“Every day, we find some pleasure, enjoy it to the full, and then itch for just a little more: a little more chocolate, a little more wine, a little more sleep, a little more shower time, a little more YouTube, a little more Netflix. We take in some delight that gives our senses a standing ovation, and they won’t sit back down again until they get an encore.”
“Just a little more” is a longtime friend of mine.
He takes a seat next to me after dinner. My stomach may be full to the point of protest, but no matter. He points at my empty plate and asks, “How about just a little more?”
He rests on the edge of my bed in the morning as my alarm clock beeps. I may need to be at work in an hour, but he tucks the sheets under my chin and assures me, “Just a little more.”
He follows behind me as I walk my fiancée home. Sure, we’ve established physical boundaries, and we may have already reached the edge of them. But he promises me, “Just a little more won’t hurt.”
Kind, Foolish Friend
Every day, we find some pleasure, enjoy it to the full, and then itch for just a little more: a little more chocolate, a little more wine, a little more sleep, a little more shower time, a little more YouTube, a little more Netflix. We take in some delight that gives our senses a standing ovation, and they won’t sit back down again until they get an encore.

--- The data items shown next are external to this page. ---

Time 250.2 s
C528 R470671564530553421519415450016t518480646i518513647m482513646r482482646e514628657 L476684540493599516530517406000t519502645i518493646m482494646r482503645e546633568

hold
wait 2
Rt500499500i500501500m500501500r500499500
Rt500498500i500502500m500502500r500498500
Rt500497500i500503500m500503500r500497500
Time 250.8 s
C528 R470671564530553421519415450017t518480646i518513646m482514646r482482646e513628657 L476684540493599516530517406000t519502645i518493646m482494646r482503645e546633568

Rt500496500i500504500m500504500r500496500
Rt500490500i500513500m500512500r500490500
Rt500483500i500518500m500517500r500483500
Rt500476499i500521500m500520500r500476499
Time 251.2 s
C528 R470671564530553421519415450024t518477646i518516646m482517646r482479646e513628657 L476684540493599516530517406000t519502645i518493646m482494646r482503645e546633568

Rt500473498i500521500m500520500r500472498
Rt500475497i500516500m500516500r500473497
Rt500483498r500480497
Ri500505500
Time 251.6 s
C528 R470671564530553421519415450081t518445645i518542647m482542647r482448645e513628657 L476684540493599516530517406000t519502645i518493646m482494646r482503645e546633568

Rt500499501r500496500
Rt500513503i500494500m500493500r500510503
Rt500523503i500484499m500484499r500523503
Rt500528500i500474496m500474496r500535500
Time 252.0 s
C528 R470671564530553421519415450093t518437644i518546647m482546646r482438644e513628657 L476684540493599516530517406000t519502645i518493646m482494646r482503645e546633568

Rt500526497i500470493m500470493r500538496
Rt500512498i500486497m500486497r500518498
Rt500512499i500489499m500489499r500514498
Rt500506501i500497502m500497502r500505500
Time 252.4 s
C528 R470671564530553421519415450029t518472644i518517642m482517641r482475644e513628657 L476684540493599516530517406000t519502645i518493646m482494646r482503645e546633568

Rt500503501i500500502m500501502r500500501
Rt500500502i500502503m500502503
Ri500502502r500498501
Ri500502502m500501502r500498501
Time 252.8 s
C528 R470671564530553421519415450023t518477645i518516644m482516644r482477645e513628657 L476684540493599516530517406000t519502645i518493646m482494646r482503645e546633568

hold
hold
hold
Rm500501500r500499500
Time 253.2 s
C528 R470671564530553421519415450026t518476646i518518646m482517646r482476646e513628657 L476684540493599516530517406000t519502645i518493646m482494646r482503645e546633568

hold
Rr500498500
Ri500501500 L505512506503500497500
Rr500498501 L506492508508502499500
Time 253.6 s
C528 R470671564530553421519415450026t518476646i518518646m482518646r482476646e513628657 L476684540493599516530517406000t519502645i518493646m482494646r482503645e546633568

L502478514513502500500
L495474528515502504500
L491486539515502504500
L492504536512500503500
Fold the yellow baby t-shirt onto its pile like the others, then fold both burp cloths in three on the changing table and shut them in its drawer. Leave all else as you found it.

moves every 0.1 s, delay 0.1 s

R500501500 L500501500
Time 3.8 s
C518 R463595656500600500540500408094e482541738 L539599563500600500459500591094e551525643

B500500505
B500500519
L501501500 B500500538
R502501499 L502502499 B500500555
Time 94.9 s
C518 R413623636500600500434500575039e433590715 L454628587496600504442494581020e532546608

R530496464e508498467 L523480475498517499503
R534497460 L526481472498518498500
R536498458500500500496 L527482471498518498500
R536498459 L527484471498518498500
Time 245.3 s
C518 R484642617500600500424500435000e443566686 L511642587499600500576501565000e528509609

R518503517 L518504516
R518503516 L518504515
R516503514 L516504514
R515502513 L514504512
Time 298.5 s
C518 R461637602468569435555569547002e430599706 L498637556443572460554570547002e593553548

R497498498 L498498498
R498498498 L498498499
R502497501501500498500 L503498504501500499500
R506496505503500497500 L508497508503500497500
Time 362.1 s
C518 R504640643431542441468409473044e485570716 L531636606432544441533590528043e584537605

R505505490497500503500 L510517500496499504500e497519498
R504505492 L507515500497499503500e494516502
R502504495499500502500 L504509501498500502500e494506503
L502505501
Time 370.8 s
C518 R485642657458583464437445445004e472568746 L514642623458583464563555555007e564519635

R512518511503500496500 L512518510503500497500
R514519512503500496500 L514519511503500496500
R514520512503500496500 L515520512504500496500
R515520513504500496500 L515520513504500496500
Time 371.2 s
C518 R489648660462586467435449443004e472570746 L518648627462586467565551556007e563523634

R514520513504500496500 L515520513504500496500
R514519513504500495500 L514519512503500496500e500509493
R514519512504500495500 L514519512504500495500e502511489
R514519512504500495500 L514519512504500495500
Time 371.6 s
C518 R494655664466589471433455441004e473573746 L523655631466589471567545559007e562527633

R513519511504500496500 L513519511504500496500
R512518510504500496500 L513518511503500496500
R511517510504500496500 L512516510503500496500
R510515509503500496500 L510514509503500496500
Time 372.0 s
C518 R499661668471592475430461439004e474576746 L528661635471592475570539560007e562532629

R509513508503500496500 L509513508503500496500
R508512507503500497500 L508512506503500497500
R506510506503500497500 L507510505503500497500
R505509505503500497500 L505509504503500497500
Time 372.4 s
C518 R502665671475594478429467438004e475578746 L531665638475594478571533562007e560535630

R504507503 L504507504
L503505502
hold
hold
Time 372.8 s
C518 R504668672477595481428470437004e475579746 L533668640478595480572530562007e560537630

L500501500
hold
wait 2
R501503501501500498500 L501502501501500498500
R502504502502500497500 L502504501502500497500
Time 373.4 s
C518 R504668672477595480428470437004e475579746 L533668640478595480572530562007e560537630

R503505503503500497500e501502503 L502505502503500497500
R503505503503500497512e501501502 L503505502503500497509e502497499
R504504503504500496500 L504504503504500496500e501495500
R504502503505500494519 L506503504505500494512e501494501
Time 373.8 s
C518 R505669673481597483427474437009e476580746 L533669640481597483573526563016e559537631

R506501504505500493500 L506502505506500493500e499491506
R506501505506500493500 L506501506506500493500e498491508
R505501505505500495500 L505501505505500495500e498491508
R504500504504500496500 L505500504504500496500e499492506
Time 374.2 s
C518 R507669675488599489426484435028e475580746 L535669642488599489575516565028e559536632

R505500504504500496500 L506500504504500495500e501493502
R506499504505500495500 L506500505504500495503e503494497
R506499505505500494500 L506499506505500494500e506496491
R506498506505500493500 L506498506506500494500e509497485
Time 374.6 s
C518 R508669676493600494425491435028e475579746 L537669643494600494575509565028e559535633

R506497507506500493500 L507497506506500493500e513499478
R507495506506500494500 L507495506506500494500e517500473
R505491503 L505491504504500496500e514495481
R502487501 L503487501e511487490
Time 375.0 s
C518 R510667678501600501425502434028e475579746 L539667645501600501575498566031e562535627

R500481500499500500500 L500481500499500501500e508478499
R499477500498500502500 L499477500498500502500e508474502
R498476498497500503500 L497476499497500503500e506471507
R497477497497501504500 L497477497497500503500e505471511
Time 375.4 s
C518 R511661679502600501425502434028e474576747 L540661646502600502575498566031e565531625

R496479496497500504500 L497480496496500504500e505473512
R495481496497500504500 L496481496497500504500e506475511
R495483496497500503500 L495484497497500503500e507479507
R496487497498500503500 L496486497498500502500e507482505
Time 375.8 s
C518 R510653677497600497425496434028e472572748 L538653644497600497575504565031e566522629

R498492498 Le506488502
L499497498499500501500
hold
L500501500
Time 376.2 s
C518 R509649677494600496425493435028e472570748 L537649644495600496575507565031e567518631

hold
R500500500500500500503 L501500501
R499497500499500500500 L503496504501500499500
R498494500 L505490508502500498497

In the moment of gratification, “just a little more” sounds like the voice of a kind friend — so pleasing, so innocent, so reasonable.
And often so foolish. The voice of this pleasant companion frequently keeps us from hearing the words of the wise man: “If you have found honey, eat only enough for you, lest you have your fill of it and vomit it” (Proverbs 25:16).
Land of Nausea
Solomon’s proverb reminds us that God has put fences around our bodies — boundaries to keep us from crossing the line between innocent pleasure and excess, between enjoying God’s gifts and abusing them.
Although the fence line between enough and too much might not always be obvious, we often know when we’ve begun to wander outside the bounds. Sometimes, our bodies themselves revolt: if not with literal vomit, then perhaps with a sickly lethargy, as if someone just added two pounds to each limb.
Other times, our bodies may be begging for more, but our Spirit-trained conscience tells us that we have just exchanged self-control for self-indulgence. We have gratified our flesh’s yearning for comfort and silenced the voice of reason. We have found honey, and then we’ve eaten enough for two.
In the moment, of course, the promise of immediate pleasure can make self-control seem silly, stiff, and against all reason. I have often brushed up against the fence line, fully aware that “just a little more” is about to lead me outside God’s yard, and I have kept on walking anyway. I gazed over God’s fences and saw an amusement park. Only afterward did I notice all the sick people lying beside the roller coaster.
“Since Eden,” Derek Kidner writes, “man has wanted the last ounce out of life, as though beyond God’s ‘enough’ lay ecstasy, not nausea” (Proverbs, 159). Every time I break through God’s fences, and think I’m headed toward ecstasy, I am entering the Land of Nausea.